Ruling: The Court held that E.O. 626-A was violative of the due process clause, thus, is invalid.
The due process clause was kept intentionally vague so that it would be resilient-to make it flexible and
adapt easily to every situation, enlarging or constricting its protection as the changing times and
circumstances may require. The minimum requirements of due process are notice and hearing. In US v.
Toribio, where a law regulating the branding and slaughter of large cattle, defendant was convicted after
trial. Such law as a valid exercise of police power, when the interest of the public, as distinguished from
a particular class, requires such interference of the state and that the means are reasonably necessary for
the accomplishment of the purpose and not unduly oppressive upon individuals. The E.O. Is violation of
the due process clause as it defined the prohibition, convicted the petitioner and immediately imposed
the punishment without giving him the chance to be heard. Also, the E.O., being penal in nature, the
violation thereof should be adjudged by court of justice, which alone had the authority to impose the
prescribed penalty only after trial and conviction, and not the police or the other authorities mentioned
above. The confiscation of his carabaos without hearing his explanation or defense violates fair play.
Thus, the Court declared E.O. 626-A unconstitutional for invalid exercise of police power, encroachment
of judicial function, undue delegation of legislative powers and violation of the due process clause.

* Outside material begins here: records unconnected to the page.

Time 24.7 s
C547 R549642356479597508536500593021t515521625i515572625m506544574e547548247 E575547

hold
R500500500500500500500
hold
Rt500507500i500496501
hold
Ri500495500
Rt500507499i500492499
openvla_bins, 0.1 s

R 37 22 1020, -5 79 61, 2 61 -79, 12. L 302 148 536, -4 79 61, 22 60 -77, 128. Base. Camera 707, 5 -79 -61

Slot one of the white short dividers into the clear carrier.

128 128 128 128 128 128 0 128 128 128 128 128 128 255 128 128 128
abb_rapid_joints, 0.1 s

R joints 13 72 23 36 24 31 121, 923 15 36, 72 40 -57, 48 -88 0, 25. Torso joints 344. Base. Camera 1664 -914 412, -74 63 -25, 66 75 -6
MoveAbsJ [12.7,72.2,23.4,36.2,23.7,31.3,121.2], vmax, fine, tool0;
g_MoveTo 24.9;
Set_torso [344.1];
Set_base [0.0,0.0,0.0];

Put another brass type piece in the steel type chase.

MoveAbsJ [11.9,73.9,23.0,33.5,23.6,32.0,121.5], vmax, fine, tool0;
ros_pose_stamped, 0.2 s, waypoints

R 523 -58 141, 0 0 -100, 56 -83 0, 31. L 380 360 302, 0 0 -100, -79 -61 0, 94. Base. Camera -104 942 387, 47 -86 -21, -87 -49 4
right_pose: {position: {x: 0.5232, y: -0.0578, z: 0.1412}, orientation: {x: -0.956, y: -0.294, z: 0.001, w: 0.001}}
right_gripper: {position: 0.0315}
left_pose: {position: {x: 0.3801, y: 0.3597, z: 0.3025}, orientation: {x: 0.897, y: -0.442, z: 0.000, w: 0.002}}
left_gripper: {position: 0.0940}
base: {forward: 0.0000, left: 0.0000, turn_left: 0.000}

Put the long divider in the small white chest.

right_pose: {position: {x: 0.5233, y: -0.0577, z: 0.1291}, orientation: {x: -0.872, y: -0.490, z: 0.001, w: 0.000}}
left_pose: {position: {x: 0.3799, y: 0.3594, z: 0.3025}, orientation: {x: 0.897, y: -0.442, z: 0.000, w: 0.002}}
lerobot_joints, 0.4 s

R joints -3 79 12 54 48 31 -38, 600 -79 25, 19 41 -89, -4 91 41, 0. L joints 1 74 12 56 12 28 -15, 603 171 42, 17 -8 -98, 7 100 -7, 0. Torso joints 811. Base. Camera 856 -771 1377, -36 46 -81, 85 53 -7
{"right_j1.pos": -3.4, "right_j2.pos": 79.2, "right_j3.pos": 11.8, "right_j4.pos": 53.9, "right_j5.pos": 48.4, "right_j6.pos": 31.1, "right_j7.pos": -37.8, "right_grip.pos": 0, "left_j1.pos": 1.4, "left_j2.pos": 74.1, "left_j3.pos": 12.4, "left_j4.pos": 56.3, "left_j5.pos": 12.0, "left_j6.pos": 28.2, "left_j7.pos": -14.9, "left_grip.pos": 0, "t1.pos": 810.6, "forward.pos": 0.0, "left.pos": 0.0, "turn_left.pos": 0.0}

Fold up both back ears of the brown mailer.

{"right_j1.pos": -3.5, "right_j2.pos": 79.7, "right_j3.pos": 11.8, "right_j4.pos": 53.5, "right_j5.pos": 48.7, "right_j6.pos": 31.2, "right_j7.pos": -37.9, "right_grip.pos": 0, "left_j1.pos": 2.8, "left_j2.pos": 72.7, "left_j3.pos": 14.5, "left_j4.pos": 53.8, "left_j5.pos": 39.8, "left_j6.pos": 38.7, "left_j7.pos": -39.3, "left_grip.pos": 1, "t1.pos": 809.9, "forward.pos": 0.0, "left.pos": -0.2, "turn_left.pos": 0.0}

Some quotes on due process:

Thus, Justice Felix Frankfurter of the U.S. Supreme Court, for example, would go no farther than to define due
process — and in so doing sums it all up — as nothing more and nothing less than "the embodiment of the sporting Idea of
fair play."

Daniel Webster described almost two hundred years ago in the famous Dartmouth College Case,as "the law which hears
before it condemns, which proceeds upon inquiry and renders judgment only after trial." It has to be so if the rights of every
person are to be secured beyond the reach of officials who, out of mistaken zeal or plain arrogance, would degrade the due
process clause into a worn and empty catchword.

John of England promised: "No free man shall be seized or imprisoned, or stripped of his rights or possessions, or outlawed
or exiled, or deprived of his standing in any other way, nor will we proceed with force against him, or send others to do so,
except by the lawful judgment of his equals or by the law of the land."